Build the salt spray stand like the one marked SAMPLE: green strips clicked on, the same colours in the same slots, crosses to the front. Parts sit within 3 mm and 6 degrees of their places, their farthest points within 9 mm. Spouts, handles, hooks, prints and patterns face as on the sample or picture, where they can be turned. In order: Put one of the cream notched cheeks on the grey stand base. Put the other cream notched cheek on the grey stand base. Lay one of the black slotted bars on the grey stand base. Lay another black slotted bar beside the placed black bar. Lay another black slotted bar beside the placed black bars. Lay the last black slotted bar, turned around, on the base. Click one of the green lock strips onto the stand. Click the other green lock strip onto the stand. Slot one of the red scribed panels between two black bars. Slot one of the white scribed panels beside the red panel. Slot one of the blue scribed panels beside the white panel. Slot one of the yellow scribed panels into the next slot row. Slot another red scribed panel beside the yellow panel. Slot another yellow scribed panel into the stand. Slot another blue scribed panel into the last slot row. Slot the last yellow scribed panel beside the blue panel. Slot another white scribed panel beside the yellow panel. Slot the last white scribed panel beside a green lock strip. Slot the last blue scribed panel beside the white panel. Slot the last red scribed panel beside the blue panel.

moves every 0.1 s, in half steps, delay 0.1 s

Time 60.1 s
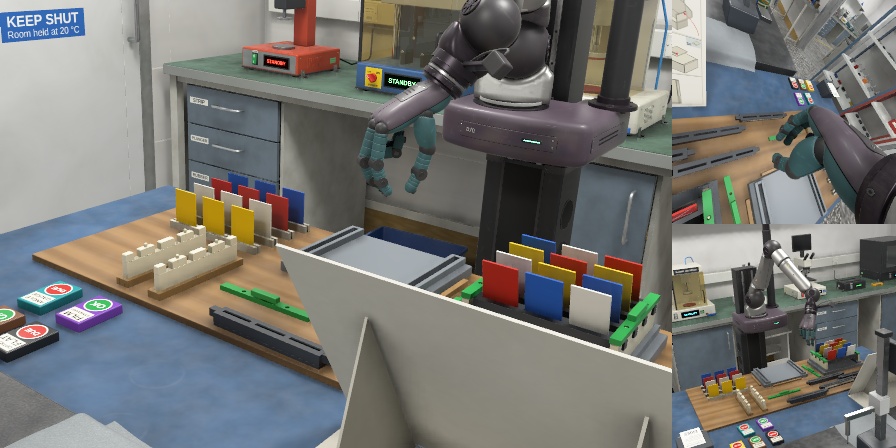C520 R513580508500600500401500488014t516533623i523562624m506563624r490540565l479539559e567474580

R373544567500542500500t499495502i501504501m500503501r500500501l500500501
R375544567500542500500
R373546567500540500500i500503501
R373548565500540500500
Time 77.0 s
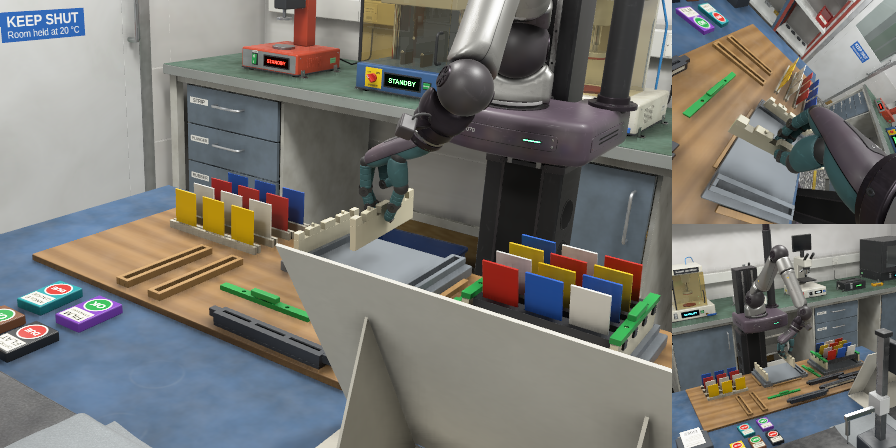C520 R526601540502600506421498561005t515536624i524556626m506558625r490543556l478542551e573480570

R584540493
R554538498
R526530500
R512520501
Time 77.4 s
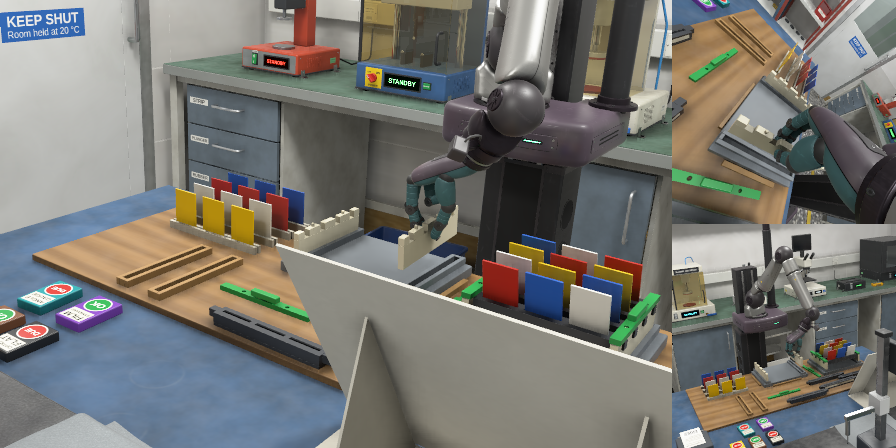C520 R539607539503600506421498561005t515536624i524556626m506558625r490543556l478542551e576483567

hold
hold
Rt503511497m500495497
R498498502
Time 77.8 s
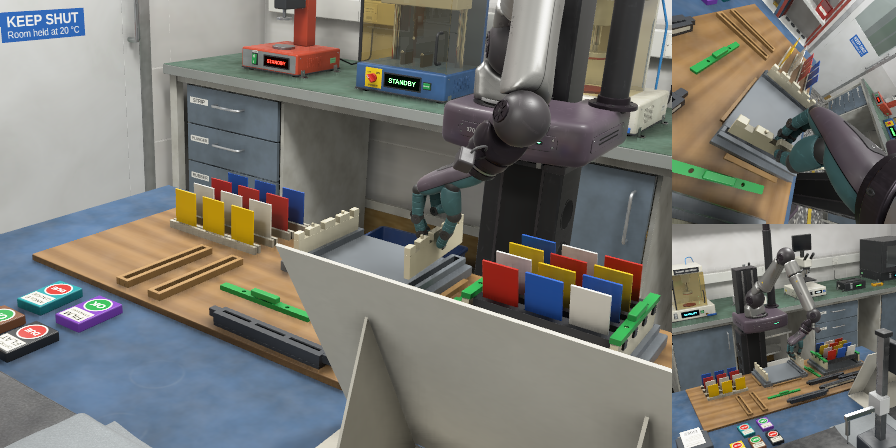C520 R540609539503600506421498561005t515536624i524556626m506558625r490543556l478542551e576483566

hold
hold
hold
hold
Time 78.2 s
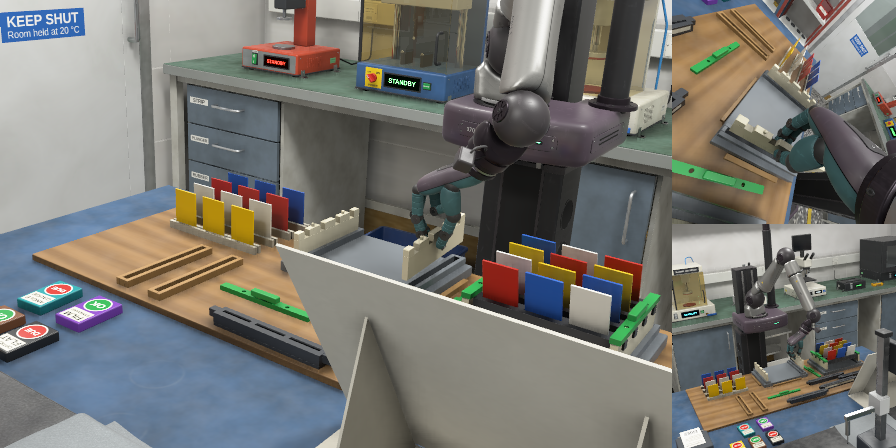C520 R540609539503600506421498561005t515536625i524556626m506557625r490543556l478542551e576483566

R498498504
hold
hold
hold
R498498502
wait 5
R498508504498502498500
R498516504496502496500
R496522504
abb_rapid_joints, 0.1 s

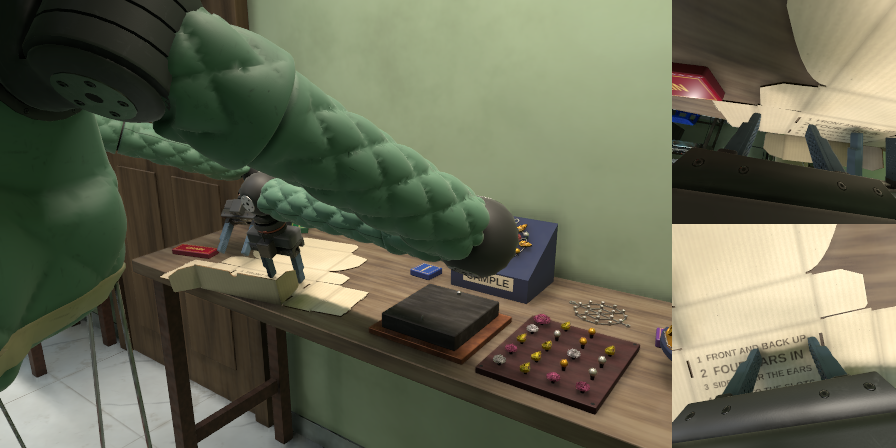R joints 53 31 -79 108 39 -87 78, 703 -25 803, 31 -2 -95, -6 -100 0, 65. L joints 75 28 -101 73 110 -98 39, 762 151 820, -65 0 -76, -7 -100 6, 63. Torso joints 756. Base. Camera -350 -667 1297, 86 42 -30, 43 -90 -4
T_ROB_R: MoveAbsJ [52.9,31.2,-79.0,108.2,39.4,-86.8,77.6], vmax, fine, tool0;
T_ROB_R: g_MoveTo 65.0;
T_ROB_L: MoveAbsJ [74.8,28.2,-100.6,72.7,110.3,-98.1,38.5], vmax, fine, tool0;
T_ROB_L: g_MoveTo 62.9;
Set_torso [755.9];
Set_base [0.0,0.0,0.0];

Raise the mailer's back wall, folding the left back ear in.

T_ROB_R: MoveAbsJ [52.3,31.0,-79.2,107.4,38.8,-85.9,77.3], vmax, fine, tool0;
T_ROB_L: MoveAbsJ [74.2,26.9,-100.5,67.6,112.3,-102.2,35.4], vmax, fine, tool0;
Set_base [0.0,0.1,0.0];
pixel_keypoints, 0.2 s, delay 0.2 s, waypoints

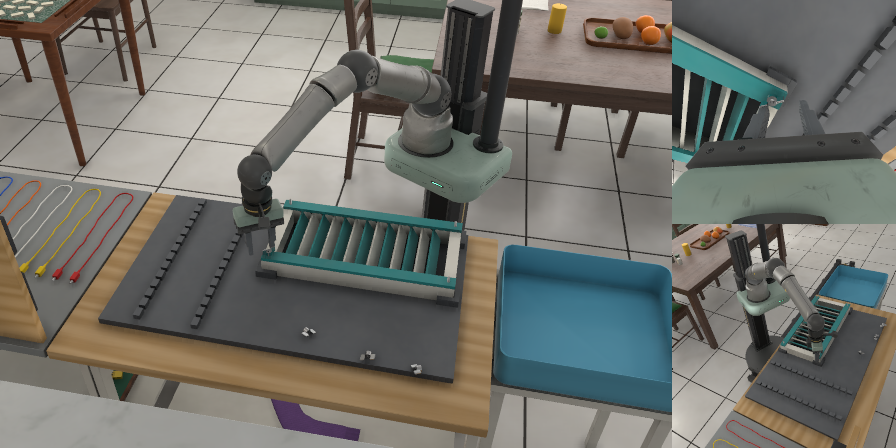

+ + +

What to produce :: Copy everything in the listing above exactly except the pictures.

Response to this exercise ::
Build the salt spray stand like the one marked SAMPLE: green strips clicked on, the same colours in the same slots, crosses to the front. Parts sit within 3 mm and 6 degrees of their places, their farthest points within 9 mm. Spouts, handles, hooks, prints and patterns face as on the sample or picture, where they can be turned. In order: Put one of the cream notched cheeks on the grey stand base. Put the other cream notched cheek on the grey stand base. Lay one of the black slotted bars on the grey stand base. Lay another black slotted bar beside the placed black bar. Lay another black slotted bar beside the placed black bars. Lay the last black slotted bar, turned around, on the base. Click one of the green lock strips onto the stand. Click the other green lock strip onto the stand. Slot one of the red scribed panels between two black bars. Slot one of the white scribed panels beside the red panel. Slot one of the blue scribed panels beside the white panel. Slot one of the yellow scribed panels into the next slot row. Slot another red scribed panel beside the yellow panel. Slot another yellow scribed panel into the stand. Slot another blue scribed panel into the last slot row. Slot the last yellow scribed panel beside the blue panel. Slot another white scribed panel beside the yellow panel. Slot the last white scribed panel beside a green lock strip. Slot the last blue scribed panel beside the white panel. Slot the last red scribed panel beside the blue panel.

moves every 0.1 s, in half steps, delay 0.1 s

Time 60.1 s
C520 R513580508500600500401500488014t516533623i523562624m506563624r490540565l479539559e567474580

R373544567500542500500t499495502i501504501m500503501r500500501l500500501
R375544567500542500500
R373546567500540500500i500503501
R373548565500540500500
Time 77.0 s
C520 R526601540502600506421498561005t515536624i524556626m506558625r490543556l478542551e573480570

R584540493
R554538498
R526530500
R512520501
Time 77.4 s
C520 R539607539503600506421498561005t515536624i524556626m506558625r490543556l478542551e576483567

hold
hold
Rt503511497m500495497
R498498502
Time 77.8 s
C520 R540609539503600506421498561005t515536624i524556626m506558625r490543556l478542551e576483566

hold
hold
hold
hold
Time 78.2 s
C520 R540609539503600506421498561005t515536625i524556626m506557625r490543556l478542551e576483566

R498498504
hold
hold
hold
R498498502
wait 5
R498508504498502498500
R498516504496502496500
R496522504
abb_rapid_joints, 0.1 s

R joints 53 31 -79 108 39 -87 78, 703 -25 803, 31 -2 -95, -6 -100 0, 65. L joints 75 28 -101 73 110 -98 39, 762 151 820, -65 0 -76, -7 -100 6, 63. Torso joints 756. Base. Camera -350 -667 1297, 86 42 -30, 43 -90 -4
T_ROB_R: MoveAbsJ [52.9,31.2,-79.0,108.2,39.4,-86.8,77.6], vmax, fine, tool0;
T_ROB_R: g_MoveTo 65.0;
T_ROB_L: MoveAbsJ [74.8,28.2,-100.6,72.7,110.3,-98.1,38.5], vmax, fine, tool0;
T_ROB_L: g_MoveTo 62.9;
Set_torso [755.9];
Set_base [0.0,0.0,0.0];

Raise the mailer's back wall, folding the left back ear in.

T_ROB_R: MoveAbsJ [52.3,31.0,-79.2,107.4,38.8,-85.9,77.3], vmax, fine, tool0;
T_ROB_L: MoveAbsJ [74.2,26.9,-100.5,67.6,112.3,-102.2,35.4], vmax, fine, tool0;
Set_base [0.0,0.1,0.0];
pixel_keypoints, 0.2 s, delay 0.2 s, waypoints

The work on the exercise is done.